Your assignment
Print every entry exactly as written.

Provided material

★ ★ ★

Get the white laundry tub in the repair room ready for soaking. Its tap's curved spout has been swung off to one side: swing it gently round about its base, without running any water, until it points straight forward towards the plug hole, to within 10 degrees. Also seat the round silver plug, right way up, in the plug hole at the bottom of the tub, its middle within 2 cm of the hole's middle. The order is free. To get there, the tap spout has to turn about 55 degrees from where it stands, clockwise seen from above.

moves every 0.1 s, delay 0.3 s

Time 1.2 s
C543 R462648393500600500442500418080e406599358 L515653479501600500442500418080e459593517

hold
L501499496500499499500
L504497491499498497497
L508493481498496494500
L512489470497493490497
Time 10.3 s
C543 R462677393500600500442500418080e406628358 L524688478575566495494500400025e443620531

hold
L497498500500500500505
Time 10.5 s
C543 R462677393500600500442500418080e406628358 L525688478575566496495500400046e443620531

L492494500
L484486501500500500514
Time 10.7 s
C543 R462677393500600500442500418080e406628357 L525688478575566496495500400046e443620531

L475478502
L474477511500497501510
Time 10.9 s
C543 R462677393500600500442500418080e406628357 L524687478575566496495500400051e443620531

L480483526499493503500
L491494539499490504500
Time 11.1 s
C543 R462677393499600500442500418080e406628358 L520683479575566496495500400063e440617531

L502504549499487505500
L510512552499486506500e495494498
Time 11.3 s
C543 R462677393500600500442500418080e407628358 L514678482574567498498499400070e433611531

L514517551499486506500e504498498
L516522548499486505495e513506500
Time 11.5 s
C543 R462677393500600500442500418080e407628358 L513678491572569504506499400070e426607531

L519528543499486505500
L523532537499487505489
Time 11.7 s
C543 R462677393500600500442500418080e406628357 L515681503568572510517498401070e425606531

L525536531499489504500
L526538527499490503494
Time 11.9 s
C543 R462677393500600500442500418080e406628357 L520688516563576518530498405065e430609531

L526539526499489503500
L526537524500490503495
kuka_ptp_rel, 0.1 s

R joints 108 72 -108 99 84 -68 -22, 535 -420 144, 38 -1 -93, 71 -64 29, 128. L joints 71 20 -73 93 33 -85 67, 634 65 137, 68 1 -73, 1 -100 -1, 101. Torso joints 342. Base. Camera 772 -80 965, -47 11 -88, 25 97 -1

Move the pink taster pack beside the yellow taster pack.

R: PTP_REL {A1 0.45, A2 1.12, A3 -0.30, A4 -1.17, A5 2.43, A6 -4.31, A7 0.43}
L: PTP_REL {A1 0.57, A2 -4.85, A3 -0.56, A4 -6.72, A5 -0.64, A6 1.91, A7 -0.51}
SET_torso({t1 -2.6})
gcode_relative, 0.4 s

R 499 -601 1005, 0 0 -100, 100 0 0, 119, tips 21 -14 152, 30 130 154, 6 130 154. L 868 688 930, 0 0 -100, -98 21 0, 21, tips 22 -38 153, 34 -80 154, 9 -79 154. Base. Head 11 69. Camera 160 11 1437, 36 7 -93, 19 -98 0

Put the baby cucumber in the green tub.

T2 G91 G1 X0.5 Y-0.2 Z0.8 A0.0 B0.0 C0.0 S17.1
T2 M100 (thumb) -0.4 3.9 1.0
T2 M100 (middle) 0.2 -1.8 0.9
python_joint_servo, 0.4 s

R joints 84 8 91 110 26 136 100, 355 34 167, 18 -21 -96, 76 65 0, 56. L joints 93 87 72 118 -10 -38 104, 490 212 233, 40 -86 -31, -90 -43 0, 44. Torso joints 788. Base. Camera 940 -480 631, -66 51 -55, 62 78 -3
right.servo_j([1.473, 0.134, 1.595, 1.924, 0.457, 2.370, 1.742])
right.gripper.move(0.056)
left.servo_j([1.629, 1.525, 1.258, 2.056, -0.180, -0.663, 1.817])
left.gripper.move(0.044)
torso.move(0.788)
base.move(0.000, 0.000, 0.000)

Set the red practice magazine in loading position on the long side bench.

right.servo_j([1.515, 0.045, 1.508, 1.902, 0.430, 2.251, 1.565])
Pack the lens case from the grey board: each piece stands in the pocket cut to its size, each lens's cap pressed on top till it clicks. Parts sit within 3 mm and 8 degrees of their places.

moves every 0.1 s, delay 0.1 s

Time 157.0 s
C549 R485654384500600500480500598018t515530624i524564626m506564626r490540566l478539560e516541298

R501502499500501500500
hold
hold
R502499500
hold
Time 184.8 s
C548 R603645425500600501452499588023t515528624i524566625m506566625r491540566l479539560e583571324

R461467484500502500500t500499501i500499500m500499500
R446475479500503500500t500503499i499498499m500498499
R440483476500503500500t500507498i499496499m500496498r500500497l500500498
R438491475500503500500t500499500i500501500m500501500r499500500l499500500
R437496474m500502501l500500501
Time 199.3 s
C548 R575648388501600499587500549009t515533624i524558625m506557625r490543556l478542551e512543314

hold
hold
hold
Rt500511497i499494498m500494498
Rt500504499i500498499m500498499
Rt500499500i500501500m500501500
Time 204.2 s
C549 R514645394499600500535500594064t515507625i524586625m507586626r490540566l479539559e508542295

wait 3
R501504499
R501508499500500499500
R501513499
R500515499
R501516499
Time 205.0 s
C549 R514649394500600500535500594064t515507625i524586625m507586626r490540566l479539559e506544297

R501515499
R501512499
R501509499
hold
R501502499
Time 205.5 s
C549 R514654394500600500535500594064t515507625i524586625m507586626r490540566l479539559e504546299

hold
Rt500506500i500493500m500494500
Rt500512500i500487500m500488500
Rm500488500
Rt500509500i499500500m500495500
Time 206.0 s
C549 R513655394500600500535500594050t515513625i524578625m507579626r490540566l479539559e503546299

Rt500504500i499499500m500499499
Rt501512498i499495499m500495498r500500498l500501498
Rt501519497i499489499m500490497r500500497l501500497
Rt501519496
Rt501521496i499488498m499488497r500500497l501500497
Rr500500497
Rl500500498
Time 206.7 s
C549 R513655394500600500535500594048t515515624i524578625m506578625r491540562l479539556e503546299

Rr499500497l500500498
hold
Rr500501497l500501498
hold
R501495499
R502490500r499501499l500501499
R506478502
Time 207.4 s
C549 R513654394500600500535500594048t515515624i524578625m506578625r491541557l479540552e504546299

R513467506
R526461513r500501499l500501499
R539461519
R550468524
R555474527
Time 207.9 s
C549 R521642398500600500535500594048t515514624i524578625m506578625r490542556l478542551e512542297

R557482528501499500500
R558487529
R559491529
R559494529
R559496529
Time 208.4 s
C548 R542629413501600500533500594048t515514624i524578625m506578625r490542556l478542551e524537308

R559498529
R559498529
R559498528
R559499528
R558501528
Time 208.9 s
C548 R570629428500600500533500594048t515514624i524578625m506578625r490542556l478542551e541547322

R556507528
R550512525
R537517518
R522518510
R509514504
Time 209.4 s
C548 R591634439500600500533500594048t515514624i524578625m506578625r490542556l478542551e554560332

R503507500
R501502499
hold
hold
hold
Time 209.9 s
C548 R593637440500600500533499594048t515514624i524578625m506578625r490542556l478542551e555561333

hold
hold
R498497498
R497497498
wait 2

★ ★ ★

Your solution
Get the white laundry tub in the repair room ready for soaking. Its tap's curved spout has been swung off to one side: swing it gently round about its base, without running any water, until it points straight forward towards the plug hole, to within 10 degrees. Also seat the round silver plug, right way up, in the plug hole at the bottom of the tub, its middle within 2 cm of the hole's middle. The order is free. To get there, the tap spout has to turn about 55 degrees from where it stands, clockwise seen from above.

moves every 0.1 s, delay 0.3 s

Time 1.2 s
C543 R462648393500600500442500418080e406599358 L515653479501600500442500418080e459593517

hold
L501499496500499499500
L504497491499498497497
L508493481498496494500
L512489470497493490497
Time 10.3 s
C543 R462677393500600500442500418080e406628358 L524688478575566495494500400025e443620531

hold
L497498500500500500505
Time 10.5 s
C543 R462677393500600500442500418080e406628358 L525688478575566496495500400046e443620531

L492494500
L484486501500500500514
Time 10.7 s
C543 R462677393500600500442500418080e406628357 L525688478575566496495500400046e443620531

L475478502
L474477511500497501510
Time 10.9 s
C543 R462677393500600500442500418080e406628357 L524687478575566496495500400051e443620531

L480483526499493503500
L491494539499490504500
Time 11.1 s
C543 R462677393499600500442500418080e406628358 L520683479575566496495500400063e440617531

L502504549499487505500
L510512552499486506500e495494498
Time 11.3 s
C543 R462677393500600500442500418080e407628358 L514678482574567498498499400070e433611531

L514517551499486506500e504498498
L516522548499486505495e513506500
Time 11.5 s
C543 R462677393500600500442500418080e407628358 L513678491572569504506499400070e426607531

L519528543499486505500
L523532537499487505489
Time 11.7 s
C543 R462677393500600500442500418080e406628357 L515681503568572510517498401070e425606531

L525536531499489504500
L526538527499490503494
Time 11.9 s
C543 R462677393500600500442500418080e406628357 L520688516563576518530498405065e430609531

L526539526499489503500
L526537524500490503495
kuka_ptp_rel, 0.1 s

R joints 108 72 -108 99 84 -68 -22, 535 -420 144, 38 -1 -93, 71 -64 29, 128. L joints 71 20 -73 93 33 -85 67, 634 65 137, 68 1 -73, 1 -100 -1, 101. Torso joints 342. Base. Camera 772 -80 965, -47 11 -88, 25 97 -1

Move the pink taster pack beside the yellow taster pack.

R: PTP_REL {A1 0.45, A2 1.12, A3 -0.30, A4 -1.17, A5 2.43, A6 -4.31, A7 0.43}
L: PTP_REL {A1 0.57, A2 -4.85, A3 -0.56, A4 -6.72, A5 -0.64, A6 1.91, A7 -0.51}
SET_torso({t1 -2.6})
gcode_relative, 0.4 s

R 499 -601 1005, 0 0 -100, 100 0 0, 119, tips 21 -14 152, 30 130 154, 6 130 154. L 868 688 930, 0 0 -100, -98 21 0, 21, tips 22 -38 153, 34 -80 154, 9 -79 154. Base. Head 11 69. Camera 160 11 1437, 36 7 -93, 19 -98 0

Put the baby cucumber in the green tub.

T2 G91 G1 X0.5 Y-0.2 Z0.8 A0.0 B0.0 C0.0 S17.1
T2 M100 (thumb) -0.4 3.9 1.0
T2 M100 (middle) 0.2 -1.8 0.9
python_joint_servo, 0.4 s

R joints 84 8 91 110 26 136 100, 355 34 167, 18 -21 -96, 76 65 0, 56. L joints 93 87 72 118 -10 -38 104, 490 212 233, 40 -86 -31, -90 -43 0, 44. Torso joints 788. Base. Camera 940 -480 631, -66 51 -55, 62 78 -3
right.servo_j([1.473, 0.134, 1.595, 1.924, 0.457, 2.370, 1.742])
right.gripper.move(0.056)
left.servo_j([1.629, 1.525, 1.258, 2.056, -0.180, -0.663, 1.817])
left.gripper.move(0.044)
torso.move(0.788)
base.move(0.000, 0.000, 0.000)

Set the red practice magazine in loading position on the long side bench.

right.servo_j([1.515, 0.045, 1.508, 1.902, 0.430, 2.251, 1.565])
Pack the lens case from the grey board: each piece stands in the pocket cut to its size, each lens's cap pressed on top till it clicks. Parts sit within 3 mm and 8 degrees of their places.

moves every 0.1 s, delay 0.1 s

Time 157.0 s
C549 R485654384500600500480500598018t515530624i524564626m506564626r490540566l478539560e516541298

R501502499500501500500
hold
hold
R502499500
hold
Time 184.8 s
C548 R603645425500600501452499588023t515528624i524566625m506566625r491540566l479539560e583571324

R461467484500502500500t500499501i500499500m500499500
R446475479500503500500t500503499i499498499m500498499
R440483476500503500500t500507498i499496499m500496498r500500497l500500498
R438491475500503500500t500499500i500501500m500501500r499500500l499500500
R437496474m500502501l500500501
Time 199.3 s
C548 R575648388501600499587500549009t515533624i524558625m506557625r490543556l478542551e512543314

hold
hold
hold
Rt500511497i499494498m500494498
Rt500504499i500498499m500498499
Rt500499500i500501500m500501500
Time 204.2 s
C549 R514645394499600500535500594064t515507625i524586625m507586626r490540566l479539559e508542295

wait 3
R501504499
R501508499500500499500
R501513499
R500515499
R501516499
Time 205.0 s
C549 R514649394500600500535500594064t515507625i524586625m507586626r490540566l479539559e506544297

R501515499
R501512499
R501509499
hold
R501502499
Time 205.5 s
C549 R514654394500600500535500594064t515507625i524586625m507586626r490540566l479539559e504546299

hold
Rt500506500i500493500m500494500
Rt500512500i500487500m500488500
Rm500488500
Rt500509500i499500500m500495500
Time 206.0 s
C549 R513655394500600500535500594050t515513625i524578625m507579626r490540566l479539559e503546299

Rt500504500i499499500m500499499
Rt501512498i499495499m500495498r500500498l500501498
Rt501519497i499489499m500490497r500500497l501500497
Rt501519496
Rt501521496i499488498m499488497r500500497l501500497
Rr500500497
Rl500500498
Time 206.7 s
C549 R513655394500600500535500594048t515515624i524578625m506578625r491540562l479539556e503546299

Rr499500497l500500498
hold
Rr500501497l500501498
hold
R501495499
R502490500r499501499l500501499
R506478502
Time 207.4 s
C549 R513654394500600500535500594048t515515624i524578625m506578625r491541557l479540552e504546299

R513467506
R526461513r500501499l500501499
R539461519
R550468524
R555474527
Time 207.9 s
C549 R521642398500600500535500594048t515514624i524578625m506578625r490542556l478542551e512542297

R557482528501499500500
R558487529
R559491529
R559494529
R559496529
Time 208.4 s
C548 R542629413501600500533500594048t515514624i524578625m506578625r490542556l478542551e524537308

R559498529
R559498529
R559498528
R559499528
R558501528
Time 208.9 s
C548 R570629428500600500533500594048t515514624i524578625m506578625r490542556l478542551e541547322

R556507528
R550512525
R537517518
R522518510
R509514504
Time 209.4 s
C548 R591634439500600500533500594048t515514624i524578625m506578625r490542556l478542551e554560332

R503507500
R501502499
hold
hold
hold
Time 209.9 s
C548 R593637440500600500533499594048t515514624i524578625m506578625r490542556l478542551e555561333

hold
hold
R498497498
R497497498
wait 2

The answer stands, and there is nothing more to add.